1. Dec 4, 2007

### cutemimi

1. The problem statement, all variables and given/known data
Use W=Integral F.Tds
To find workdone when a particle is moved along the helix x=cost, y=sint, z=2t from (1,0,0) to (1,0,4pi) against a force F(x,y,z)=-yi+xj+zk = -sinti+costj+2tk ( substituting above)

2. Relevant equations

3. The attempt at a solution

Let rt = costi+sintj+2tk
r't= -sinti+costj+2k

Therefore W= Intergral(0tp4pi)[ <-sint,cost,2>.<-sint,cos t,2t>=Intergal[sin^2t+cos^2+2t] = [t+2t^2]from 0 to 4pi

Last edited: Dec 4, 2007
2. Dec 4, 2007

3. Dec 4, 2007

4. Dec 4, 2007

### dynamicsolo

You can't be all that lost: it looks like your work integral is set up correctly.

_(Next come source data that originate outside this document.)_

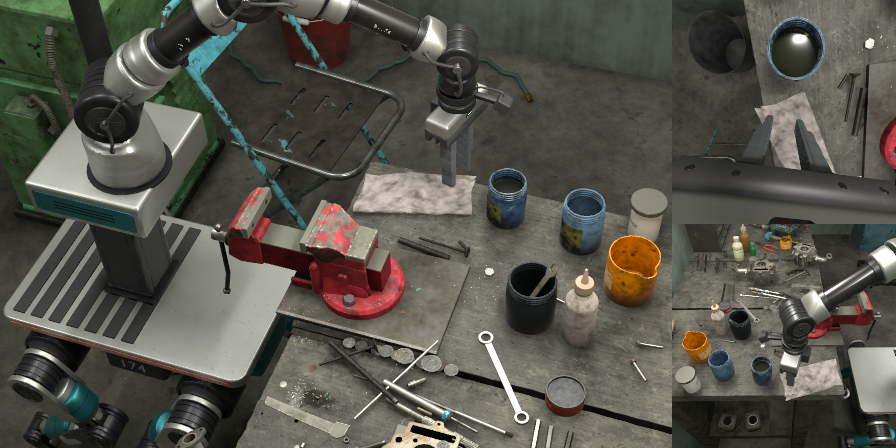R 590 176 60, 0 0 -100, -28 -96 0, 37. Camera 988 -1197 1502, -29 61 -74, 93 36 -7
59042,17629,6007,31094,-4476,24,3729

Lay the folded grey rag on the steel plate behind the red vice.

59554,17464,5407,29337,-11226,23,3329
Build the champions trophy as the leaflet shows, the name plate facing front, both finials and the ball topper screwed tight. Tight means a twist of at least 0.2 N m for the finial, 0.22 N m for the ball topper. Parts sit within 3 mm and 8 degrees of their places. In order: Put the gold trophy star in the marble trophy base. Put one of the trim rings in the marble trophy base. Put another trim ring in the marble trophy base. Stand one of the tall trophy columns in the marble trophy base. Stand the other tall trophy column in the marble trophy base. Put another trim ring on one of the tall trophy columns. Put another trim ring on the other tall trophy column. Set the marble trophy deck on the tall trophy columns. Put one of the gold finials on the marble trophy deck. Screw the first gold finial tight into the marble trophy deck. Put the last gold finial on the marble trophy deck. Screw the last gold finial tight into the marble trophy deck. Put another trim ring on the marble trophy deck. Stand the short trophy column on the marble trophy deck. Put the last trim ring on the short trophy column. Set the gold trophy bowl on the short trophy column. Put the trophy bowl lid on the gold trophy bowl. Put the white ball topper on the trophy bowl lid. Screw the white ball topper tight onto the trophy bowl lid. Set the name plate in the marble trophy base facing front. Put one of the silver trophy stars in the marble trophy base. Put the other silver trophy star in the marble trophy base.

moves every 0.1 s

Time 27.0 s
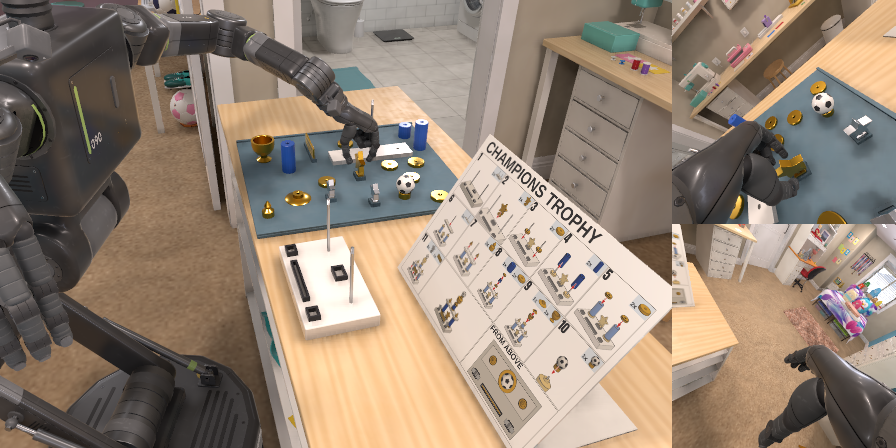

The path that the particle travels on is a helix (an ascending circular spiral) starting at (1, 0, 0) and ending at (1, 0, 4·pi). The parametric equation for this path is given as x = cos t, y = sin t, z = 2t . You said you're starting the path integral at t = 0, which corresponds to x = cos 0 = 1 , y = sin 0 = 0 , z = 2·0 = 0 , which checks against the starting coordinates. So what value must t have for the ending coordinates? That is the value you would end your integration of the dot product (1 + 4t) at.

5. Dec 4, 2007

### zimbob

I get the point, and I am now using 2pi as the ending coordinate. My next dump question is having (-1,0,4pi) not (1,0,4pi) when i apply 2pi to the parametric equations.

6. Dec 4, 2007

### dynamicsolo

cos(2·pi) = ?